“Hablo de mí,
cualquiera se da cuenta, pero ya llevo tiempo (siempre tiempo) sabiendo que en
mí estás vos también…” Ándele, Julio Cortázar.
No
veo bien la primera vez que la ví. De ese tiempo recuerdo el color de las personas y ella era de color celeste, un celeste idéntico
al manto de la virgen de la medalla milagrosa. La que tiene rayos en las
manos. La que está descalza pisando la
serpiente. Esa.
Aunque
el celeste de Ivana se volvía luminoso y traslúcido en los bordes hasta convertirse
en transparente y corpóreo como el agua.
Además de su color aún conservo una imagen. Parece una estampita, o mejor,
una foto de Fernando Birri o una foto que a mí me hubiera gustado pedirle a él
que sacara para mí.
Ivana
está apoyada en una de las paredes descascaradas del Patio del Hogar San Luis
Gonzaga. A veces la pared es gris con manchas de humedad y un reboque grueso
sin acabar. Otras veces, le asoman ladrillos rojizos. Ella siempre está apoyada
en esa pared, con una pierna levantada. Viste un equipo de gimnasia, azul,
marca adidas, zapatillas topper y una remera de algodón blanca que deja
entrever, muy a su pesar, los pechos nacientes. Tiene el pelo corto y castaño.
Es evidente que se lo ha cortado sola porque ningún mechón empareja con el
continuo. Como Juana de Arco, Clara de Asís, Sinnead O Connor. Todas se
cortaron el pelo solas y a solas, no existen muchas complicidades para la
libertad de mujer. Aunque Ivana en verdad, no quería ser mujer.
-¿Cómo
te llamás?
-
Ivan me llamo.- Me había dicho con la pera levantada y la mirada directa,
desafiando cualquier gesto mío de duda. La hermana Irene sin prestarle atención
continuó con mi presentación frente al grupo de niños. Después esa tarde,
cuando servíamos la merienda alguien me susurro “La violó el padrastro. Viven
ocho en una sola piecita de chapa”
Era
1996, yo tenía quince años y militaba en la Acción Católica. En el Barrio
Pueyrredón los jesuitas tenían entre otras obras la del Comedor del Hogar San
Luis Gonzaga, donde las hermanas y los voluntarios que nos sumábamos dábamos
apoyo escolar y merienda a los niños del Bajo de la Barranca Yaco.
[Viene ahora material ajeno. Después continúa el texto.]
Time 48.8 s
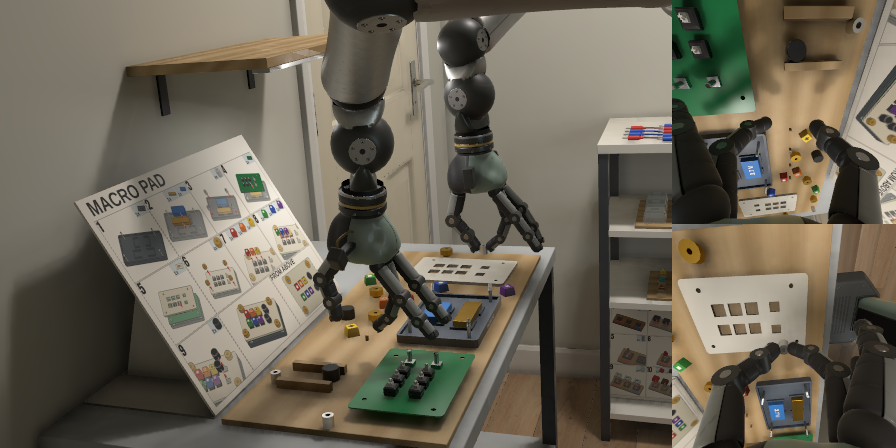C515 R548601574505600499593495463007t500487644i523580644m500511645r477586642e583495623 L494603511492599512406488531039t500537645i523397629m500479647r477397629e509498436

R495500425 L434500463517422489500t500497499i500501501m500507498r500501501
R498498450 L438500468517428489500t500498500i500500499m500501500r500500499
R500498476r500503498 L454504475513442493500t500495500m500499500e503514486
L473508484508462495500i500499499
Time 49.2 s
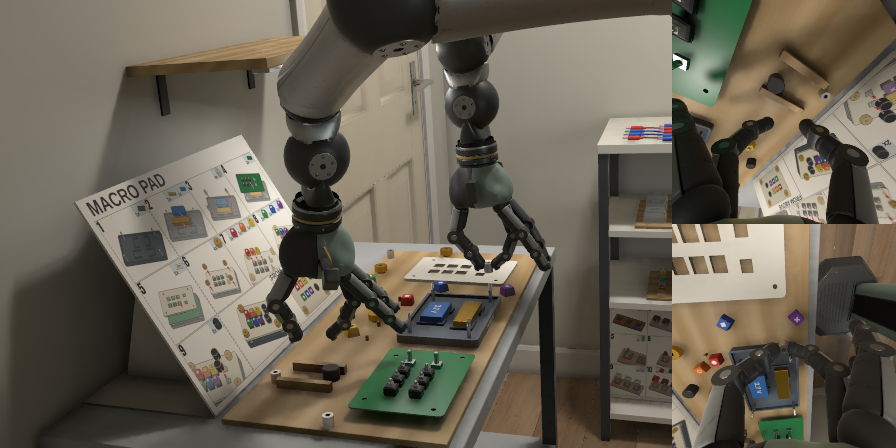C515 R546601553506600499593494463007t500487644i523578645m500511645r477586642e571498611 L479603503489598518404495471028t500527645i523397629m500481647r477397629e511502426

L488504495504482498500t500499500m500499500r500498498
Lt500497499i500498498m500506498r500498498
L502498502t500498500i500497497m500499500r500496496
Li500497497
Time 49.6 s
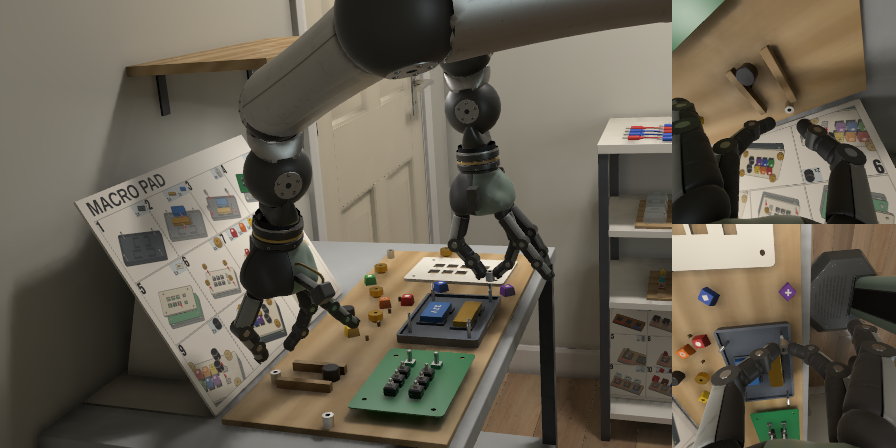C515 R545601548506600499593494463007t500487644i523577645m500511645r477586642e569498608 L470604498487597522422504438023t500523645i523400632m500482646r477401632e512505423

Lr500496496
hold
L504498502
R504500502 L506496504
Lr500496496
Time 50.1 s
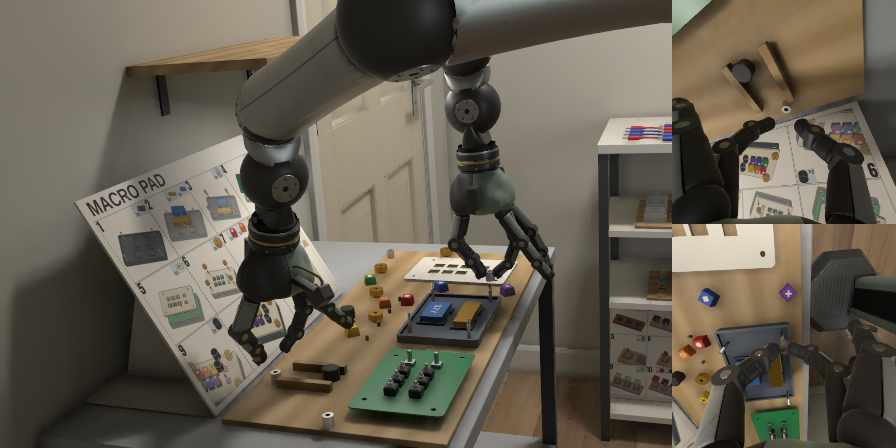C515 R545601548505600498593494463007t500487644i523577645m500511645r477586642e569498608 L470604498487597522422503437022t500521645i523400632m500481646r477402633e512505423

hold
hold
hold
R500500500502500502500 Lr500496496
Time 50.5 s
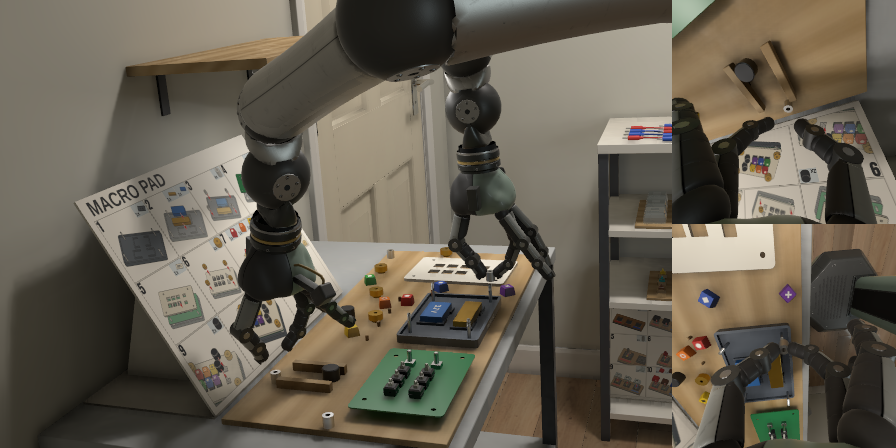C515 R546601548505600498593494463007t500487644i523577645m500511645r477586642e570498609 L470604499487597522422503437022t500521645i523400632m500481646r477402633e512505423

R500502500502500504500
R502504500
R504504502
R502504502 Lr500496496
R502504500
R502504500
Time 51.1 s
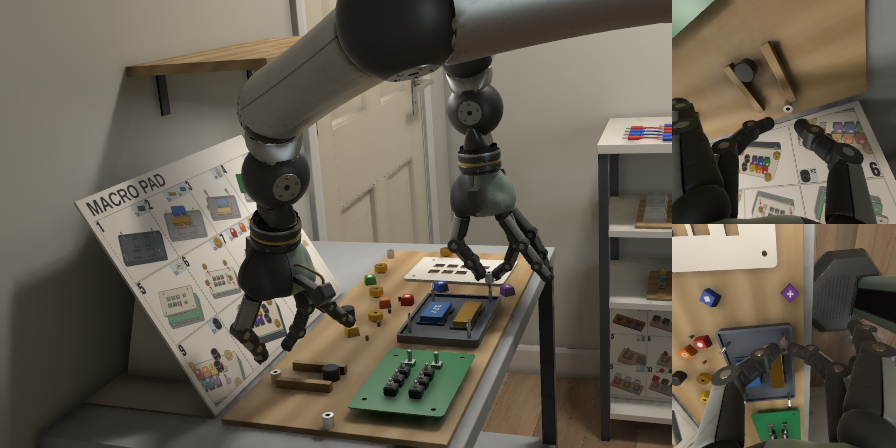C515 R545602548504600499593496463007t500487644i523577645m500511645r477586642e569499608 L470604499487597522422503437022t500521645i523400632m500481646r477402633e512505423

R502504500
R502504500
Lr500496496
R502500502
Las hermanas
que eran cuatro y que años después se cagaron de hambre y frío, no usaban
velos. Tenían el pelo cortísimo como la Ivana, como Clara, como yo, y se
vestían con un delantal de jean. Las monjas de mi escuela que sí usaban velos
(y que jamás se cagaron de hambre) imaginaban que yo sería una de ellas. Pero
yo no, yo me hice malísima y atea. Nunca me pude perdonar haberles hecho rezar
el Ave María antes de comer, como un método extorsivo. El sistema era: primero
la tarea, después el ave maría y al final, siempre al final, la comida. La hermana Gloria tenia razón
cuando decía que si les dabamos primero la comida se iban sin hacer la tarea. Igual
no era justificación suficiente para intercambiar comida por fe. Escupo sobre
el piso.
La
Virgen Madre. Esa paradoja imposible de realizar que nos enseñaron a Ivana y a
mí durante dos mil años. Nosotras que ni siquiera estábamos en gracia. Su plan
era más eficiente que el mío, había resuelto con once años hacerse varón, yo
con quince suspendía la brutal realidad viajando en el mismo éxtasis que Santa
Teresita.
A
veces, frente a la estatua de la medalla milagrosa con el piso y las columnas
de mármol y la luz del ventanal a la
derecha, donde al fondo un pino se mecía para hacer danzar al sol, yo me
olvidaba que era yo. Una vez la Azucena que me amó como una abuela me dijo que
nunca había podido ser católica porque el olor a velas le daba naúseas.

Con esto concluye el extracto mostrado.